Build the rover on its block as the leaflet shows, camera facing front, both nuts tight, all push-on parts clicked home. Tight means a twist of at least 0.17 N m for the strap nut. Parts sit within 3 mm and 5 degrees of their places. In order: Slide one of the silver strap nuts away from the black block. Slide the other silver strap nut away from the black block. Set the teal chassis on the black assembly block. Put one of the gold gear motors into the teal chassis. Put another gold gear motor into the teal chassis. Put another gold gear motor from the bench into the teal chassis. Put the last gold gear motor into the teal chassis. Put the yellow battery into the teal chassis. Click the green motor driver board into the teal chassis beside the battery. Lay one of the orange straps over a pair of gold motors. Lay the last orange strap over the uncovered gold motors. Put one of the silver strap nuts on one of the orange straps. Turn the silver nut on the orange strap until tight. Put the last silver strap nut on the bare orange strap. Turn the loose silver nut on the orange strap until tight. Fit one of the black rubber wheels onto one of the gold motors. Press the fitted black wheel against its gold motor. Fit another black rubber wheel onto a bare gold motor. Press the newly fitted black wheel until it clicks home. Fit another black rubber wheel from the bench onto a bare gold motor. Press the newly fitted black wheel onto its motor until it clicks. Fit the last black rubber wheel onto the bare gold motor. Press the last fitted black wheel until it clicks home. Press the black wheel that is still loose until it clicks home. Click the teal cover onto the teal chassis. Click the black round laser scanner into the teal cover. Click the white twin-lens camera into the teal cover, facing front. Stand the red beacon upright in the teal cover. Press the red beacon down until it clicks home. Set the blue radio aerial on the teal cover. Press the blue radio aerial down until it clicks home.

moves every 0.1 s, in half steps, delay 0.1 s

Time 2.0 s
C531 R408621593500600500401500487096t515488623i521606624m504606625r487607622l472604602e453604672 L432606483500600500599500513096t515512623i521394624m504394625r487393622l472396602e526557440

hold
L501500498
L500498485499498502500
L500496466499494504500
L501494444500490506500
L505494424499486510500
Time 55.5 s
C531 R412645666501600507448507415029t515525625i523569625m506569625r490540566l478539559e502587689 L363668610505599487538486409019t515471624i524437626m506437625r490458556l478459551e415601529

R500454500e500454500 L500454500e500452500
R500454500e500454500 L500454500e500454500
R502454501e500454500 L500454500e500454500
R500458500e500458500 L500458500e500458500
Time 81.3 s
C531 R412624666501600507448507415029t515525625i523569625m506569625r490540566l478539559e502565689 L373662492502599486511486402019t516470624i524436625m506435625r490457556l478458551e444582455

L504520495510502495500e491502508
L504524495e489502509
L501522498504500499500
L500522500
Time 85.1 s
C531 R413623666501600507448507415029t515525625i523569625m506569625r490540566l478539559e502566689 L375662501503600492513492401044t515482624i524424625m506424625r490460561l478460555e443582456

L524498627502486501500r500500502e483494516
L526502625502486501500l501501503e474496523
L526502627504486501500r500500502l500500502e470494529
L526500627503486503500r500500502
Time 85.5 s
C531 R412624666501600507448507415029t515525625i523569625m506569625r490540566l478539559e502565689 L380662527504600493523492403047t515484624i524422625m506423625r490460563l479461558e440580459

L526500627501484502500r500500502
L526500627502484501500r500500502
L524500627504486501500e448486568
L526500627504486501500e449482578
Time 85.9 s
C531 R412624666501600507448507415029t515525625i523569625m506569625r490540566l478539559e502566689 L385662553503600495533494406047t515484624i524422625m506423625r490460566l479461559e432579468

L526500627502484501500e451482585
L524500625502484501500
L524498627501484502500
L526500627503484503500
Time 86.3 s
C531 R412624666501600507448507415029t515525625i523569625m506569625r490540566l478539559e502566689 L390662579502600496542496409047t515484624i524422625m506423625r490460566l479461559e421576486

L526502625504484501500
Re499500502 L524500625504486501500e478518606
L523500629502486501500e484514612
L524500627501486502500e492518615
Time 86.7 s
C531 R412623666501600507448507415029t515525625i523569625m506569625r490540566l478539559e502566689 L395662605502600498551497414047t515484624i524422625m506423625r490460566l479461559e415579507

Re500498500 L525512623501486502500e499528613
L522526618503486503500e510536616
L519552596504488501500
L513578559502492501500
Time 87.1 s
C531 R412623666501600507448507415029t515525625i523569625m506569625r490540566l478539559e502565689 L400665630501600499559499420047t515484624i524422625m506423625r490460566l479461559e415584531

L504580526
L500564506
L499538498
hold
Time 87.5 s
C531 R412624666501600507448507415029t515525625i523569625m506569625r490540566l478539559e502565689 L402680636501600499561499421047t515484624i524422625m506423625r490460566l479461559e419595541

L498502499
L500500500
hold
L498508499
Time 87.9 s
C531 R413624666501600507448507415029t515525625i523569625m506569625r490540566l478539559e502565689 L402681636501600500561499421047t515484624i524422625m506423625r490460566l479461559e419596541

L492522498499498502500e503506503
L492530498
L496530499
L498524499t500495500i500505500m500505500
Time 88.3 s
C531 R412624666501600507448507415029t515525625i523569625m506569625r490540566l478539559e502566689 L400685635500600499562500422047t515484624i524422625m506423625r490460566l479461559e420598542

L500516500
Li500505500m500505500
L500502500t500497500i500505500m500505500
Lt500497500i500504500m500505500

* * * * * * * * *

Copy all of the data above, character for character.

Build the rover on its block as the leaflet shows, camera facing front, both nuts tight, all push-on parts clicked home. Tight means a twist of at least 0.17 N m for the strap nut. Parts sit within 3 mm and 5 degrees of their places. In order: Slide one of the silver strap nuts away from the black block. Slide the other silver strap nut away from the black block. Set the teal chassis on the black assembly block. Put one of the gold gear motors into the teal chassis. Put another gold gear motor into the teal chassis. Put another gold gear motor from the bench into the teal chassis. Put the last gold gear motor into the teal chassis. Put the yellow battery into the teal chassis. Click the green motor driver board into the teal chassis beside the battery. Lay one of the orange straps over a pair of gold motors. Lay the last orange strap over the uncovered gold motors. Put one of the silver strap nuts on one of the orange straps. Turn the silver nut on the orange strap until tight. Put the last silver strap nut on the bare orange strap. Turn the loose silver nut on the orange strap until tight. Fit one of the black rubber wheels onto one of the gold motors. Press the fitted black wheel against its gold motor. Fit another black rubber wheel onto a bare gold motor. Press the newly fitted black wheel until it clicks home. Fit another black rubber wheel from the bench onto a bare gold motor. Press the newly fitted black wheel onto its motor until it clicks. Fit the last black rubber wheel onto the bare gold motor. Press the last fitted black wheel until it clicks home. Press the black wheel that is still loose until it clicks home. Click the teal cover onto the teal chassis. Click the black round laser scanner into the teal cover. Click the white twin-lens camera into the teal cover, facing front. Stand the red beacon upright in the teal cover. Press the red beacon down until it clicks home. Set the blue radio aerial on the teal cover. Press the blue radio aerial down until it clicks home.

moves every 0.1 s, in half steps, delay 0.1 s

Time 2.0 s
C531 R408621593500600500401500487096t515488623i521606624m504606625r487607622l472604602e453604672 L432606483500600500599500513096t515512623i521394624m504394625r487393622l472396602e526557440

hold
L501500498
L500498485499498502500
L500496466499494504500
L501494444500490506500
L505494424499486510500
Time 55.5 s
C531 R412645666501600507448507415029t515525625i523569625m506569625r490540566l478539559e502587689 L363668610505599487538486409019t515471624i524437626m506437625r490458556l478459551e415601529

R500454500e500454500 L500454500e500452500
R500454500e500454500 L500454500e500454500
R502454501e500454500 L500454500e500454500
R500458500e500458500 L500458500e500458500
Time 81.3 s
C531 R412624666501600507448507415029t515525625i523569625m506569625r490540566l478539559e502565689 L373662492502599486511486402019t516470624i524436625m506435625r490457556l478458551e444582455

L504520495510502495500e491502508
L504524495e489502509
L501522498504500499500
L500522500
Time 85.1 s
C531 R413623666501600507448507415029t515525625i523569625m506569625r490540566l478539559e502566689 L375662501503600492513492401044t515482624i524424625m506424625r490460561l478460555e443582456

L524498627502486501500r500500502e483494516
L526502625502486501500l501501503e474496523
L526502627504486501500r500500502l500500502e470494529
L526500627503486503500r500500502
Time 85.5 s
C531 R412624666501600507448507415029t515525625i523569625m506569625r490540566l478539559e502565689 L380662527504600493523492403047t515484624i524422625m506423625r490460563l479461558e440580459

L526500627501484502500r500500502
L526500627502484501500r500500502
L524500627504486501500e448486568
L526500627504486501500e449482578
Time 85.9 s
C531 R412624666501600507448507415029t515525625i523569625m506569625r490540566l478539559e502566689 L385662553503600495533494406047t515484624i524422625m506423625r490460566l479461559e432579468

L526500627502484501500e451482585
L524500625502484501500
L524498627501484502500
L526500627503484503500
Time 86.3 s
C531 R412624666501600507448507415029t515525625i523569625m506569625r490540566l478539559e502566689 L390662579502600496542496409047t515484624i524422625m506423625r490460566l479461559e421576486

L526502625504484501500
Re499500502 L524500625504486501500e478518606
L523500629502486501500e484514612
L524500627501486502500e492518615
Time 86.7 s
C531 R412623666501600507448507415029t515525625i523569625m506569625r490540566l478539559e502566689 L395662605502600498551497414047t515484624i524422625m506423625r490460566l479461559e415579507

Re500498500 L525512623501486502500e499528613
L522526618503486503500e510536616
L519552596504488501500
L513578559502492501500
Time 87.1 s
C531 R412623666501600507448507415029t515525625i523569625m506569625r490540566l478539559e502565689 L400665630501600499559499420047t515484624i524422625m506423625r490460566l479461559e415584531

L504580526
L500564506
L499538498
hold
Time 87.5 s
C531 R412624666501600507448507415029t515525625i523569625m506569625r490540566l478539559e502565689 L402680636501600499561499421047t515484624i524422625m506423625r490460566l479461559e419595541

L498502499
L500500500
hold
L498508499
Time 87.9 s
C531 R413624666501600507448507415029t515525625i523569625m506569625r490540566l478539559e502565689 L402681636501600500561499421047t515484624i524422625m506423625r490460566l479461559e419596541

L492522498499498502500e503506503
L492530498
L496530499
L498524499t500495500i500505500m500505500
Time 88.3 s
C531 R412624666501600507448507415029t515525625i523569625m506569625r490540566l478539559e502566689 L400685635500600499562500422047t515484624i524422625m506423625r490460566l479461559e420598542

L500516500
Li500505500m500505500
L500502500t500497500i500505500m500505500
Lt500497500i500504500m500505500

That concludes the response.